Make sure there is considerable time, like a month or so, between purchasing the card and you using it. Any CCTV records kept by the shop should've been overwritten by then. Most only keep theirs for a week, if that. And if you need another card to purchase the device you'll be using to access the VPN, make sure you buy this other card at a different location than the first card. The further away, the better.

You can even buy a pre-paid credit card with a credit card which, potentially, is itself a pre-paid credit card. But you'd probably be raising quite a few eyebrows when you do that and it adds nothing over just walking in with a wad of cash, so just get one using cash.

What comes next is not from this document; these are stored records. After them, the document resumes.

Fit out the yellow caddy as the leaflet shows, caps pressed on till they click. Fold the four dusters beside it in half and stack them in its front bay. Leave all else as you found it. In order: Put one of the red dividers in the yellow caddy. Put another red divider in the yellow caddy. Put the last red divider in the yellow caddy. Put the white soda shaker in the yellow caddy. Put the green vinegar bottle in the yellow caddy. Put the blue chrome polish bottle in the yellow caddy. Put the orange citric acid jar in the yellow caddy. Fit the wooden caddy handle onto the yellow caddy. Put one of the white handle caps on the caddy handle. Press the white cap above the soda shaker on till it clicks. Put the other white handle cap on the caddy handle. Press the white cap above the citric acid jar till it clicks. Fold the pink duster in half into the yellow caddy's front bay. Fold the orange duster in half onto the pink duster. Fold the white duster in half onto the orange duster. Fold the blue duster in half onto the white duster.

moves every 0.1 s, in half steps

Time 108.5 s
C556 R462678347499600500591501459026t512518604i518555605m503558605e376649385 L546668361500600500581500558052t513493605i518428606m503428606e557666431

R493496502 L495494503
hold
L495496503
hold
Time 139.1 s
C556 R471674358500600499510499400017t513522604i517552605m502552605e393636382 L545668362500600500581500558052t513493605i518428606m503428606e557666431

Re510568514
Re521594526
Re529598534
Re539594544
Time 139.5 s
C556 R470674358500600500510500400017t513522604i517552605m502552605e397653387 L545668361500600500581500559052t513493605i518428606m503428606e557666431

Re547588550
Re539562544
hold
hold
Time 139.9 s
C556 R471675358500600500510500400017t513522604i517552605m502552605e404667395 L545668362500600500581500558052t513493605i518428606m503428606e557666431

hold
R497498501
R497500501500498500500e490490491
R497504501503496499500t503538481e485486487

Are there prepaid credit cards you can just buy with cash and not have to give out personal details to activate? I want a few. Where can I get them?

[White Light]

Many stores sell them where I live, especially those meant to be for birthdays or special occasions. Often they have a gift box logo on them so they appear even more like a present you'd give to a kid making their first online purchases.

[cooper]

If the guy behind the counter raises his eyebrows over the fact you want a prepaid credit card with $500 on it, be honest and say it's so that the recipient of the card can buy a laptop. When you have your answer ready and throw it out naturally, people forget about you quicker. Going "NONE of your DAMNED BUSINESS!" tends to be something that lingers in a store clerk's mind.

[Guest Josef K]

Are there prepaid credit cards you can just buy with cash and not have to give out personal details to activate? I want a few. Where can I get them?

https://snarfed.org/privacy_through_prepaid_credit_cards

[0phoi5]

These things, like porn, are all about making it hard.

Some sound advice, and that joke made my day. I'll remember that one.